Implementing and complying with ESG-related regulations remains challenging, though the Sustainable Finance Disclosure Regulation (SFDR) offers hope for improved public disclosures and access to quality data on private funds. The U.S. serves as a case study, where the SEC delayed climate-related rulemaking for nearly two years, resulting in significantly weakened disclosure requirements approved on March 6, 2024. (11)
In contrast, the EU and UK have adopted robust ESG regulations, with the SFDR being the most comprehensive applicable to all financial market participants in the EU and those outside selling to EU clients. Compliance with SFDR has proven difficult, as fund managers navigate the categorisation of their products under Articles 6, 8, and 9, which define sustainability objectives. In 2023, we tracked 302 new Article 8 funds, primarily from the UK and Sweden, highlighting the regional concentration of ESG initiatives among European fund managers, while 4% of funds in our sample were U.S.-domiciled. (Pitchbook, The State of Private Market ESG and Impact Investing in 2024)
These challenges underscore the need for coordinated efforts to enhance data availability, standardise regulations, and develop innovative financial instruments to effectively integrate ESG factors into insurance operations and risk management practices. (1)
Conclusion
In conclusion, the landscape of ESG and impact investing is both dynamic and complex, necessitating that investors and policymakers adeptly navigate these intricacies to effectively integrate ESG principles into their strategies. As impact investing continues to evolve globally, with a pronounced focus on addressing climate change and closing the insurance gap, tailored approaches are essential to maximise impact in diverse regional contexts. The growing demand for socially responsible investments underscores the importance of collaboration among investors, policymakers, and communities.

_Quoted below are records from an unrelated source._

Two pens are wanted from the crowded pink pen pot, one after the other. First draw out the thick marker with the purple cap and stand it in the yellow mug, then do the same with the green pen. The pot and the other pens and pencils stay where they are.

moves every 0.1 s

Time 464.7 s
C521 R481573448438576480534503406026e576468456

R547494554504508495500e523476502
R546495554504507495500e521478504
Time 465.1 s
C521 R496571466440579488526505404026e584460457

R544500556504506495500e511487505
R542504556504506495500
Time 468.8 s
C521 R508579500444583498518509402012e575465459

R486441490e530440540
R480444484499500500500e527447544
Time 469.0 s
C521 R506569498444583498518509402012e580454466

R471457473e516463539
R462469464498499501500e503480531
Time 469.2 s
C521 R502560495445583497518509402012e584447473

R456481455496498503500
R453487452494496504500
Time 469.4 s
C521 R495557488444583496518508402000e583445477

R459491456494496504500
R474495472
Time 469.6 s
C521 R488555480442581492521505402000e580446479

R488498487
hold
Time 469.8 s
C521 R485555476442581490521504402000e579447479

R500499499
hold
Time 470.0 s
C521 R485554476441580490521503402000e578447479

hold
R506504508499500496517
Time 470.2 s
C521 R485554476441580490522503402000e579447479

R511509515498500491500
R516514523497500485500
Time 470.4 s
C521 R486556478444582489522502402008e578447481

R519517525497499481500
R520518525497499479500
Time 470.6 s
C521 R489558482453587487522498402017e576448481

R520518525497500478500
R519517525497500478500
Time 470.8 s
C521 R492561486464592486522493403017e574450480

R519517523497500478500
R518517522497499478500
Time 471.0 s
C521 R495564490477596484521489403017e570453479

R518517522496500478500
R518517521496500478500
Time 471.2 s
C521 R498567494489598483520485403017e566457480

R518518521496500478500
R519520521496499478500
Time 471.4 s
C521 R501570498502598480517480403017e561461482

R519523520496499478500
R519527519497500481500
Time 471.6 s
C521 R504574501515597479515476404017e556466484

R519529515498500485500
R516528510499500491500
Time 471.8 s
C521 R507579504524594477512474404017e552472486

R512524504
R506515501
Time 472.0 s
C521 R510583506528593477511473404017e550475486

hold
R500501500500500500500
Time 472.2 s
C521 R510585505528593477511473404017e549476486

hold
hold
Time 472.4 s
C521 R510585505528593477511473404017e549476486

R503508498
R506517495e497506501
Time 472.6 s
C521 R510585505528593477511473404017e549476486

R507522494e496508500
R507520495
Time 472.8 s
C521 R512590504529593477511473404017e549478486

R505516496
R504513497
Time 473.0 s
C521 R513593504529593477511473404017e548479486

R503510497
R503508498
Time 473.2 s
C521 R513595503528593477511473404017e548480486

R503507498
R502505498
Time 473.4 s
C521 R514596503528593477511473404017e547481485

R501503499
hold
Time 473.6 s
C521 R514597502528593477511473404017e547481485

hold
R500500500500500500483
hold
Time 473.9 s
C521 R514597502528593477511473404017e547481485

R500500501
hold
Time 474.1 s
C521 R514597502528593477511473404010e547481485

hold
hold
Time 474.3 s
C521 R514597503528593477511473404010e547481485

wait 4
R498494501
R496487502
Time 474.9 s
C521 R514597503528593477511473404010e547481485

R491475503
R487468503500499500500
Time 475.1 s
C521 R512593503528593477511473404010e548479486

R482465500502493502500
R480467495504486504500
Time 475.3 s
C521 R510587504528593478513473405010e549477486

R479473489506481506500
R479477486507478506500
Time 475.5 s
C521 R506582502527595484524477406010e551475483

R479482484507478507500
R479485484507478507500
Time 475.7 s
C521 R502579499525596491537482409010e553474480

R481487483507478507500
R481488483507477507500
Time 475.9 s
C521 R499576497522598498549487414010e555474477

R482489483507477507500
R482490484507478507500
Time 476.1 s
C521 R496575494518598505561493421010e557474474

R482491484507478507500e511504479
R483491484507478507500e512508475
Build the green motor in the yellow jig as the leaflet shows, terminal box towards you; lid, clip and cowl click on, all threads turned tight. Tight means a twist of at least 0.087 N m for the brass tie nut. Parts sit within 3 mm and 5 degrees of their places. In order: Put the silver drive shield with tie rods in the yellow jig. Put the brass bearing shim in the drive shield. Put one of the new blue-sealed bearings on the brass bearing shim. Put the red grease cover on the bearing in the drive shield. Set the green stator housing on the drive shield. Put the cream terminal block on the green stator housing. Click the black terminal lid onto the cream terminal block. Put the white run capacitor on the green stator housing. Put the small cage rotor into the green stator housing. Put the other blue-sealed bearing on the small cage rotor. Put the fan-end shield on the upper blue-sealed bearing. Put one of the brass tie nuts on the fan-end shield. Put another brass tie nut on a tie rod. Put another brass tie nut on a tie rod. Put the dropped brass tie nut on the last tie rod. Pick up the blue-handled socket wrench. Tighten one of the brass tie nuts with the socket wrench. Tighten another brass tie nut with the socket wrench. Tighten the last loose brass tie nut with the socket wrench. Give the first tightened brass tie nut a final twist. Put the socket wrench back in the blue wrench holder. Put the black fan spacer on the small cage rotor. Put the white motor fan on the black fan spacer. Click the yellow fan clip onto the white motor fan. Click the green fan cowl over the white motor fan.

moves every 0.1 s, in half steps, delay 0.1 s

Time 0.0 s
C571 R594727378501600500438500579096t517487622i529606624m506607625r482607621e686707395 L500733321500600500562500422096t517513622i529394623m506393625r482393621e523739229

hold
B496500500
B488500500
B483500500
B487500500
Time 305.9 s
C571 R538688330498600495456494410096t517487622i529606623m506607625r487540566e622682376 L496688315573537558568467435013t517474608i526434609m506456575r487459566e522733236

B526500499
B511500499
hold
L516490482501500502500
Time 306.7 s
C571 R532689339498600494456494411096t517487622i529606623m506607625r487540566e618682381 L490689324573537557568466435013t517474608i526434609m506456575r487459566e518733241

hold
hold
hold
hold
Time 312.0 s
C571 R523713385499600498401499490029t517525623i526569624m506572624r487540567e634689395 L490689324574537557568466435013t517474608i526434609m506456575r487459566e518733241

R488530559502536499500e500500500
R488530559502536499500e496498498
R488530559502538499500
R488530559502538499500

The insurance industry plays a pivotal role in this movement, leveraging its expertise in risk management and substantial investment capabilities to drive positive change in areas such as climate resilience and financial inclusion. Current strategies—including impact investments, insurtech ventures via corporate funds, participation as limited partners in venture funds, and the application of data analytics and AI—highlight the sector's commitment to innovation and sustainability. However, challenges such as regulatory barriers, market fragmentation, and the need for enhanced consumer education persist. Moving forward, efforts must focus on overcoming these obstacles while harnessing technological advancements to amplify the insurance industry's impact on global economic stability and sustainability.